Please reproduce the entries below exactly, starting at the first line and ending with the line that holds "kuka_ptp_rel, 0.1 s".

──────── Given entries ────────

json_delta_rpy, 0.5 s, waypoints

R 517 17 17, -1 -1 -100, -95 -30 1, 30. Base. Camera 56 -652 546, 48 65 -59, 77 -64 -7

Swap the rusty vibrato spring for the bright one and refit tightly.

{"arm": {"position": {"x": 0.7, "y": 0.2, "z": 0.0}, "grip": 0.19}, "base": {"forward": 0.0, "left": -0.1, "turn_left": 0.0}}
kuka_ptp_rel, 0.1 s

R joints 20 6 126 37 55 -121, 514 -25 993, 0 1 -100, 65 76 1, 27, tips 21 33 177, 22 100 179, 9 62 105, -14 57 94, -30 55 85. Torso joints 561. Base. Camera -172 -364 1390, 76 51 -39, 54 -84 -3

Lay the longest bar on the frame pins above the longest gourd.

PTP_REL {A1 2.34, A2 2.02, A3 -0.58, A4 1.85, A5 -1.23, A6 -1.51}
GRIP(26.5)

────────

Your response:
json_delta_rpy, 0.5 s, waypoints

R 517 17 17, -1 -1 -100, -95 -30 1, 30. Base. Camera 56 -652 546, 48 65 -59, 77 -64 -7

Swap the rusty vibrato spring for the bright one and refit tightly.

{"arm": {"position": {"x": 0.7, "y": 0.2, "z": 0.0}, "grip": 0.19}, "base": {"forward": 0.0, "left": -0.1, "turn_left": 0.0}}
kuka_ptp_rel, 0.1 s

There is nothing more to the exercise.